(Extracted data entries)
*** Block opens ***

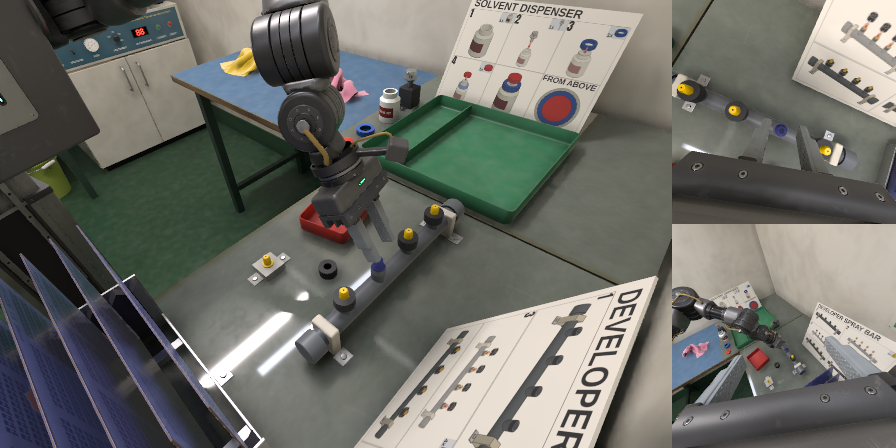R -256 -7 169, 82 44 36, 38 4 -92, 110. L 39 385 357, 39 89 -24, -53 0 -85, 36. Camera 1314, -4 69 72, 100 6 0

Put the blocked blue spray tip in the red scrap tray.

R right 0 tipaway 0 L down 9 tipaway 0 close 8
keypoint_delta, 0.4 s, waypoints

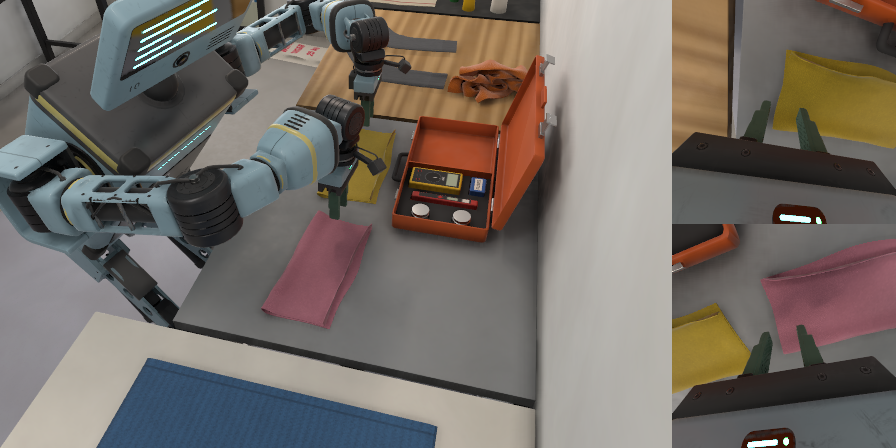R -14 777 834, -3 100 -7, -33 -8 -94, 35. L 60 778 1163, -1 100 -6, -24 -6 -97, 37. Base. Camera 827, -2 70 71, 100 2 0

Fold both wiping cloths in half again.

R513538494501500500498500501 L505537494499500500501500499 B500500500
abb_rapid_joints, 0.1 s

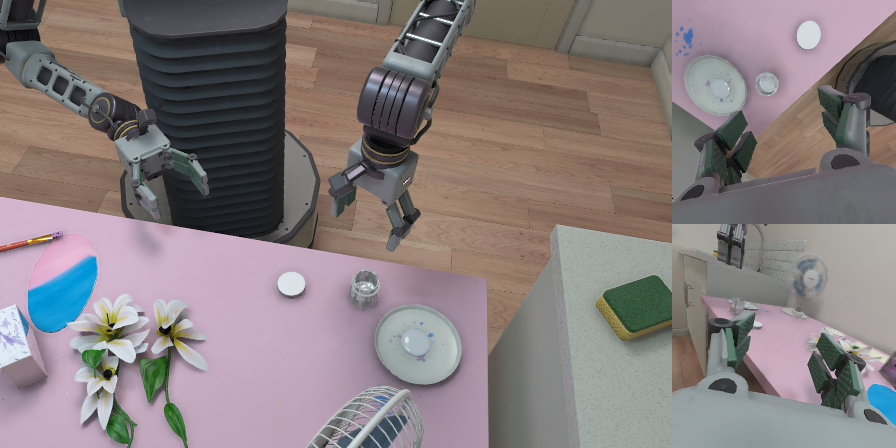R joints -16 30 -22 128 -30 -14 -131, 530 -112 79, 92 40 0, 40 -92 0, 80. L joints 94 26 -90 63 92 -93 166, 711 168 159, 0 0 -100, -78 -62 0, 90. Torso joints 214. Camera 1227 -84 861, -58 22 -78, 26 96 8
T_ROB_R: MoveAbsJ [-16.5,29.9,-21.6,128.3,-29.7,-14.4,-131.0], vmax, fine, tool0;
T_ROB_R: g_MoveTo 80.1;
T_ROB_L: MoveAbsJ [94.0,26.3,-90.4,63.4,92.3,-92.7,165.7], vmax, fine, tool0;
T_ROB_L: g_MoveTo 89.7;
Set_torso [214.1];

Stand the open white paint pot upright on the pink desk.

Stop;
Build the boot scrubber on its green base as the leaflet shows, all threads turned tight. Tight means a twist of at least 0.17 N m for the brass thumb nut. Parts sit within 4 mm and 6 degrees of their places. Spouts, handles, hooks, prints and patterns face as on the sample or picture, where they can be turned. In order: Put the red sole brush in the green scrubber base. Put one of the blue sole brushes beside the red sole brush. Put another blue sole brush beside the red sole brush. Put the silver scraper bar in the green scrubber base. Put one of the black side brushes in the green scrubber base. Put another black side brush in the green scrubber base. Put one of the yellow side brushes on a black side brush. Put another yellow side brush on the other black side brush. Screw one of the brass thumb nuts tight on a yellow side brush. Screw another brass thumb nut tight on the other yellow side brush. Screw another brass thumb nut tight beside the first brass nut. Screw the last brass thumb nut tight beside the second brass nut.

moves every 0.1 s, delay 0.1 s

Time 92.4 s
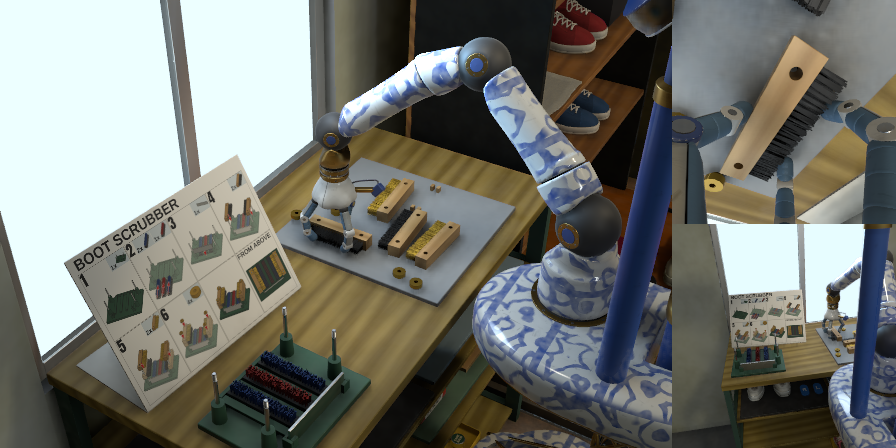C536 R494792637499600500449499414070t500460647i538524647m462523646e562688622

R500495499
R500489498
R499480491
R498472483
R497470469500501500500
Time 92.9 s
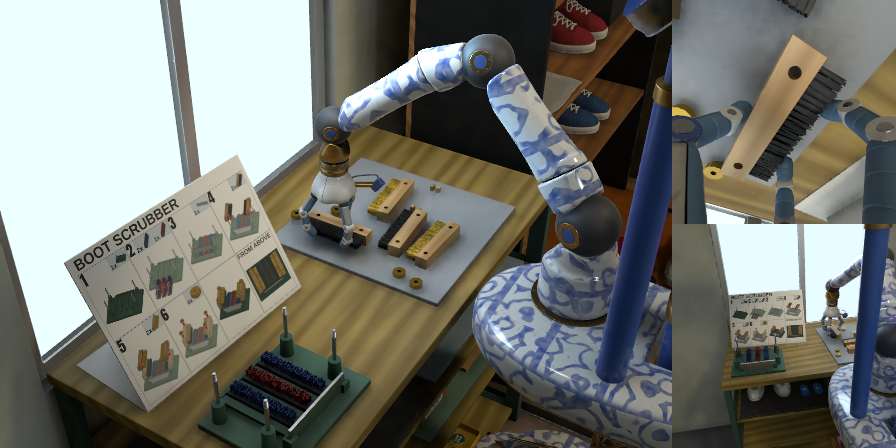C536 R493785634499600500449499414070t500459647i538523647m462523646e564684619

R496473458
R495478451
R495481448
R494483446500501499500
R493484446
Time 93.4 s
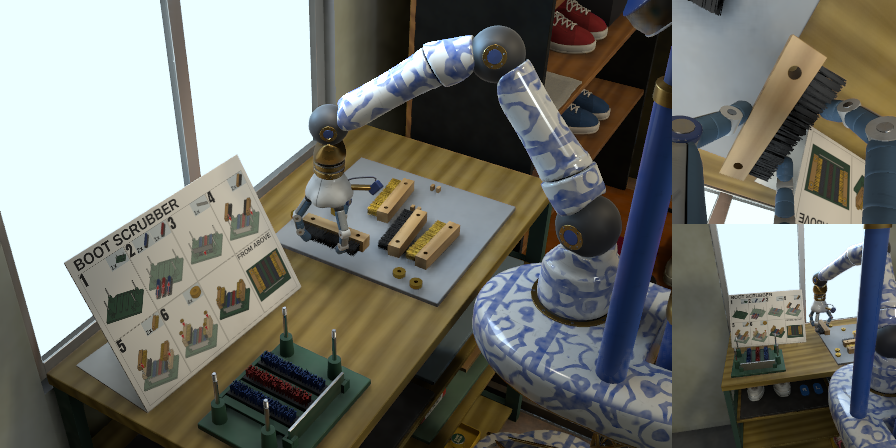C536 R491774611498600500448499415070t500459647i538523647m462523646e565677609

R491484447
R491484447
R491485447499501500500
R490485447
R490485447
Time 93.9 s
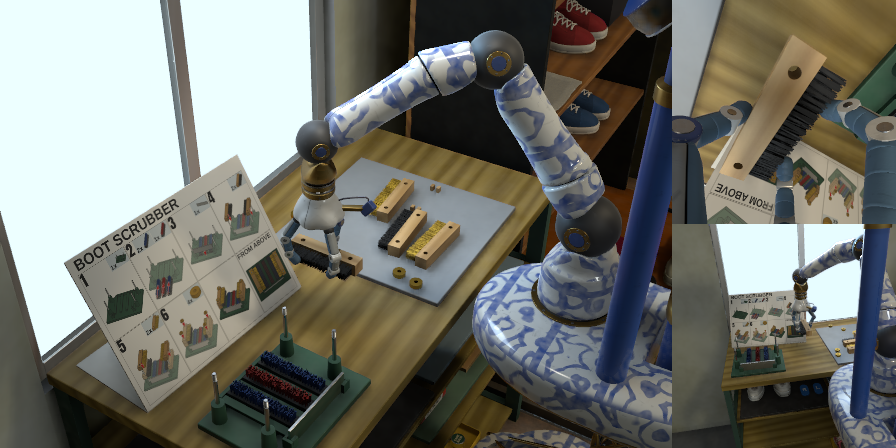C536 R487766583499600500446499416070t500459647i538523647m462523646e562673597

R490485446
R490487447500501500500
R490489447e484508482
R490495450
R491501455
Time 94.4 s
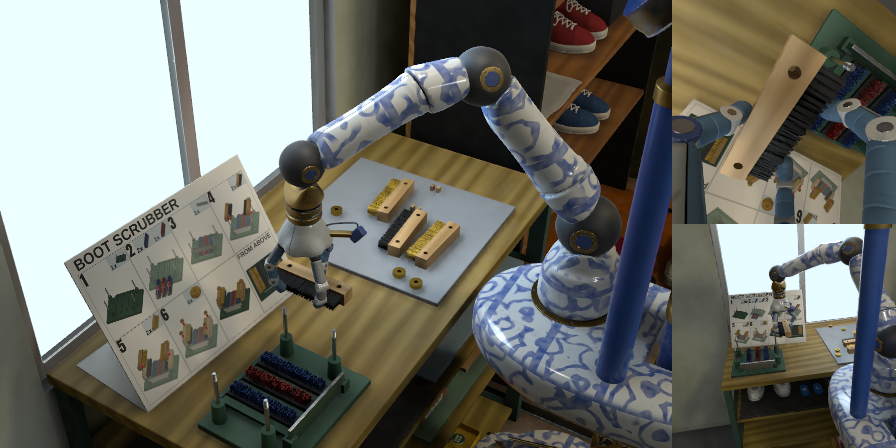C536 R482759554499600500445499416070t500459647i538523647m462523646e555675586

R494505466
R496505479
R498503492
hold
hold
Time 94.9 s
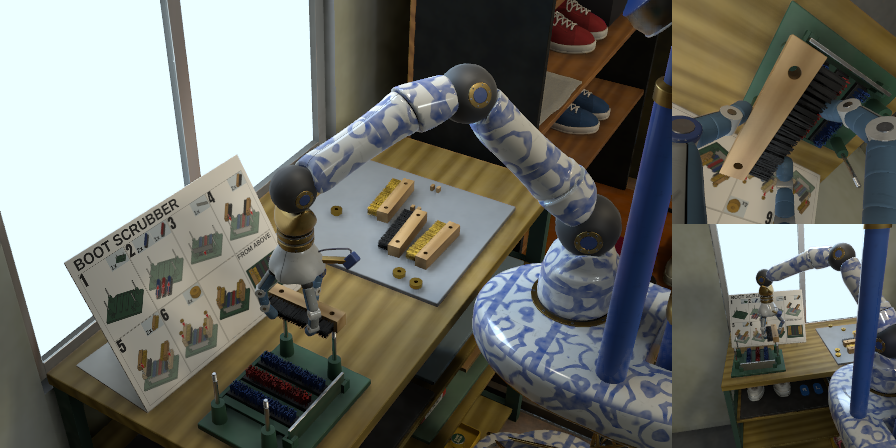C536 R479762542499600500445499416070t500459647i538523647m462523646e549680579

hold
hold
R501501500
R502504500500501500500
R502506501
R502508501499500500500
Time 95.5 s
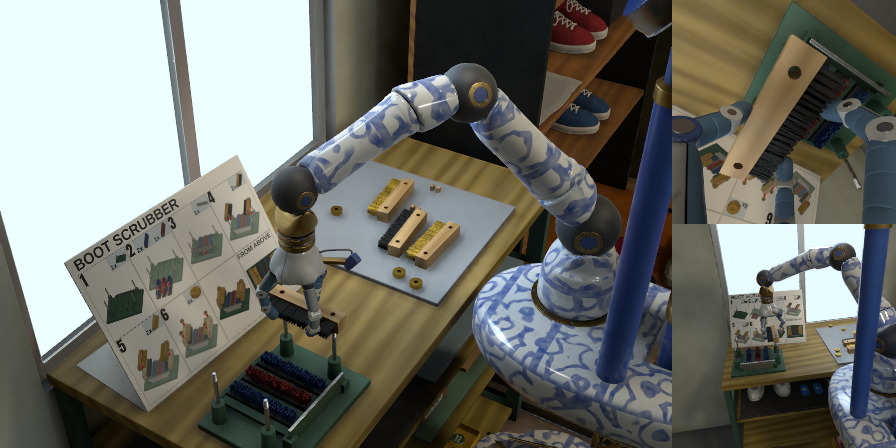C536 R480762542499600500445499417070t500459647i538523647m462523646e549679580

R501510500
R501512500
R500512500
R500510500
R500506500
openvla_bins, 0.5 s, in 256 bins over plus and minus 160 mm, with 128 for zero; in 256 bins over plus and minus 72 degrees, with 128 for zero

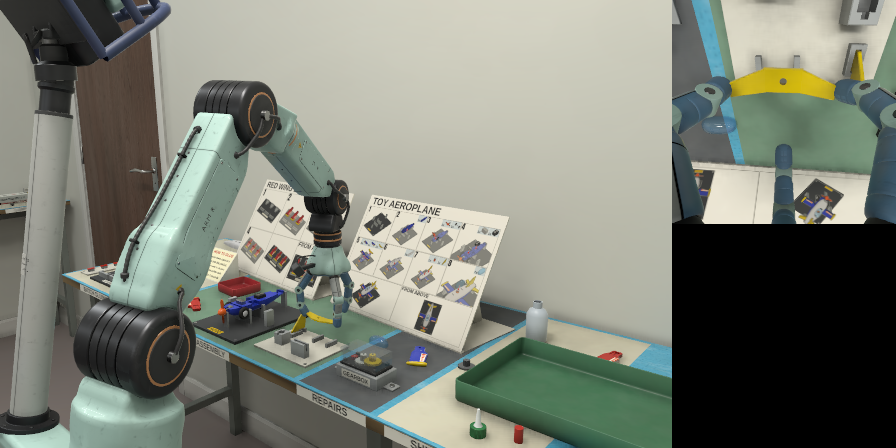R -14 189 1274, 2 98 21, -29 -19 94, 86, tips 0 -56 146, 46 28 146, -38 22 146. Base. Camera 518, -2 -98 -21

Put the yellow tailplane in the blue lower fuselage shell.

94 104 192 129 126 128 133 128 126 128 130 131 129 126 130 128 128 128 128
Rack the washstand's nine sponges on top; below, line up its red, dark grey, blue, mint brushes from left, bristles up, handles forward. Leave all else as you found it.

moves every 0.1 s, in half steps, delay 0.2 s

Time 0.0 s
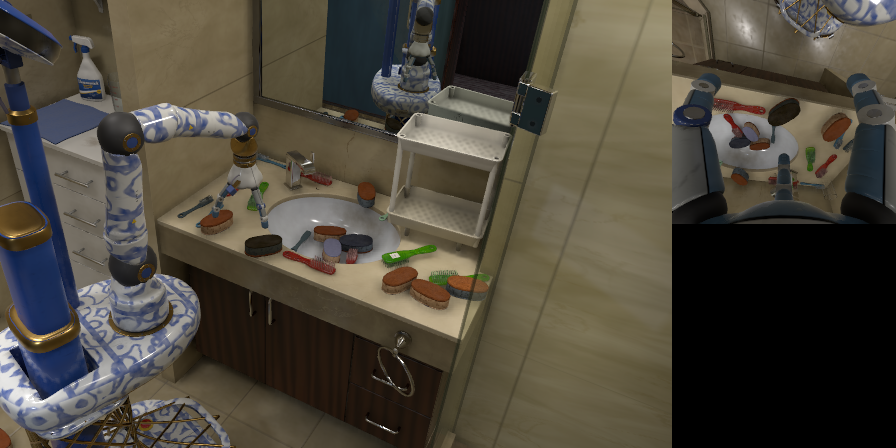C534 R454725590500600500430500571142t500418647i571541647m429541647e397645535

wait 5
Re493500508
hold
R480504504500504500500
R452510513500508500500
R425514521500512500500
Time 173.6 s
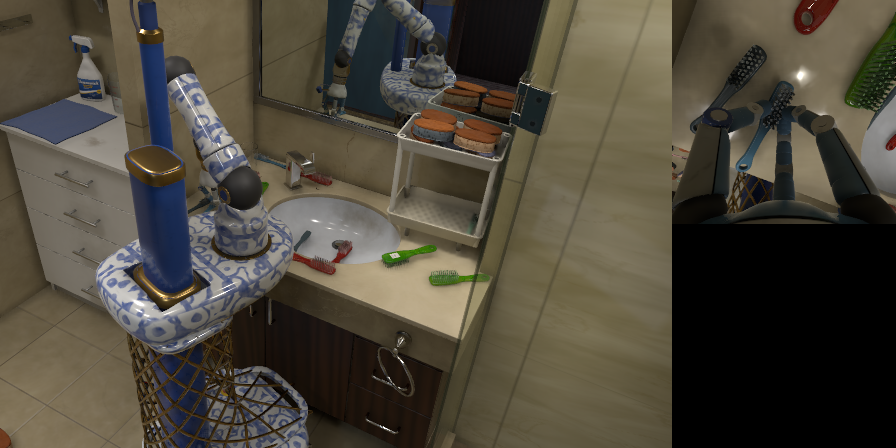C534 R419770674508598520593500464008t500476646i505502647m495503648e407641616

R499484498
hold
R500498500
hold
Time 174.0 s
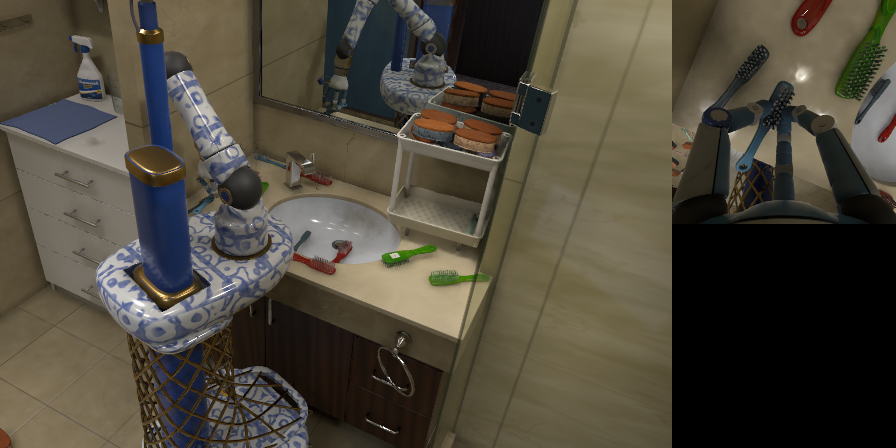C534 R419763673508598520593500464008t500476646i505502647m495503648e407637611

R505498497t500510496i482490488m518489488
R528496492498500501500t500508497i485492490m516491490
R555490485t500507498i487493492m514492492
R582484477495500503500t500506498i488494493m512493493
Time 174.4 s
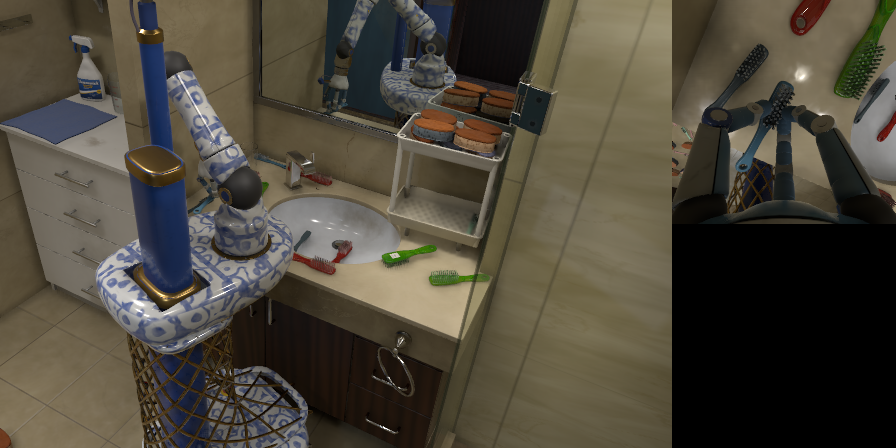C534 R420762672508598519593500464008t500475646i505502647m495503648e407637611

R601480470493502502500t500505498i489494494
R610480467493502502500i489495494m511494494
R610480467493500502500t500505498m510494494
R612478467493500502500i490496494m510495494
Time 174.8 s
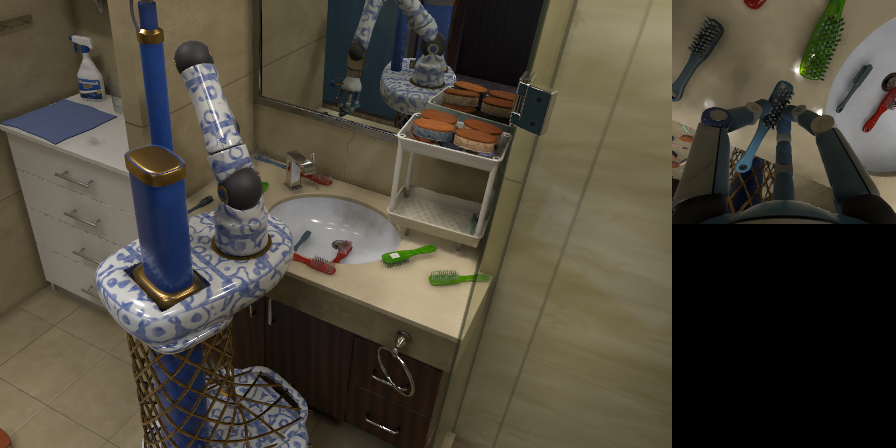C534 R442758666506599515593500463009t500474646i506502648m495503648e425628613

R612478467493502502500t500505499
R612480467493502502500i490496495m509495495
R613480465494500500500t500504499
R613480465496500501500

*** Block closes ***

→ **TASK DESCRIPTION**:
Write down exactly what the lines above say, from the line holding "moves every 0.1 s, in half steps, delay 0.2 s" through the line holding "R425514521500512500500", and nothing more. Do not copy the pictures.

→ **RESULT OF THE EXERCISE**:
moves every 0.1 s, in half steps, delay 0.2 s

Time 0.0 s
C534 R454725590500600500430500571142t500418647i571541647m429541647e397645535

wait 5
Re493500508
hold
R480504504500504500500
R452510513500508500500
R425514521500512500500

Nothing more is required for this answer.